Swiss Jadi Titik Penentu, Utusan Trump dan Menlu Iran Kembali Buka Jalur Damai

Utusan Khusus Amerika Serikat Steve Witkoff dan Menteri Luar Negeri Iran Abbas Araghchi dilaporkan sama-sama menuju Swiss untuk melanjutkan pembicaraan mengenai kesepakatan damai sementara antara Washington dan Teheran. Pergerakan ini menjadi sinyal bahwa jalur diplomasi yang sempat tertahan kini kembali dibuka di tengah meredanya ketegangan kawasan.

Pembicaraan di Swiss dipandang penting karena menyentuh isu-isu paling sensitif dalam hubungan kedua negara. Agenda itu mencakup program nuklir Iran dan pembukaan kembali Selat Hormuz secara penuh, dua hal yang memiliki dampak besar terhadap stabilitas energi dan keamanan kawasan.

Fokus pembahasan bergeser ke langkah teknis

Jalur pelayaran di Selat Hormuz memegang peran besar bagi pasokan minyak dunia, sehingga setiap perkembangan diplomatik yang menyentuh kawasan itu langsung menarik perhatian luas. Di sisi lain, pembahasan teknis dianggap sebagai pintu masuk untuk membangun kesepakatan yang lebih permanen setelah sejumlah hambatan sempat menunda proses sebelumnya.

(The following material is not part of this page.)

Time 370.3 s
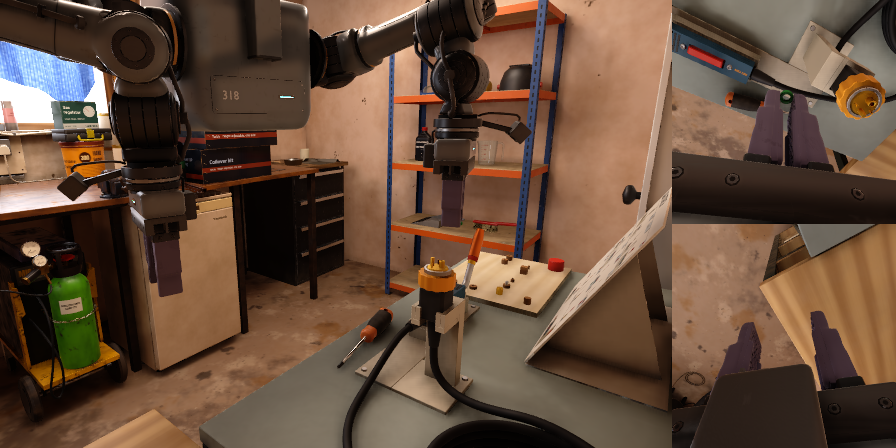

Menurut laporan Axios, Witkoff akan bergabung dengan Jared Kushner, menantu Trump, yang lebih dulu berada di Swiss. Sementara itu, TRT World melaporkan Araghchi dijadwalkan berangkat pada Sabtu (20/6/2026).

Gencatan senjata di Lebanon ikut memberi ruang

Pergerakan diplomatik ini menguat setelah Israel dan Hizbullah sepakat menghentikan pertempuran di Lebanon pada Jumat (19/6/2026). Kesepakatan itu meredakan eskalasi yang dalam beberapa hari sebelumnya dikhawatirkan bisa kembali mengganggu pembicaraan antara Washington dan Teheran.

Di tengah situasi tersebut, Washington dan Teheran kembali mendapat ruang untuk melanjutkan dialog. Pertemuan di Swiss kini dipandang sebagai ujian apakah komunikasi kedua pihak bisa tetap berjalan meski dinamika kawasan belum sepenuhnya stabil.

Memorandum elektronik 14 poin sebelumnya sudah dibahas

Sebelumnya, Trump dan Presiden Masoud Pezeshkian disebut menandatangani memorandum elektronik berisi 14 poin pada Rabu (17/6/2026). Dokumen itu memuat sejumlah isu sensitif, termasuk Selat Hormuz, nuklir Iran, dan topik penting lain yang diarahkan untuk menghentikan perang antara AS dan Iran.

Wakil Presiden AS JD Vance sebelumnya juga membatalkan rencana kunjungannya ke Swiss pada Kamis (18/6/2026). Pembatalan itu terjadi ketika ketegangan antara Israel dan kelompok Hizbullah masih meningkat dan membuat agenda diplomasi ikut tertekan.

Hingga laporan ini disusun, Gedung Putih belum memberikan pernyataan resmi terkait laporan perjalanan Witkoff ke Swiss. Namun, kabar keberangkatan para pejabat tinggi itu menunjukkan bahwa upaya melanjutkan dialog damai masih terus berjalan di tengah perubahan situasi yang cepat di kawasan.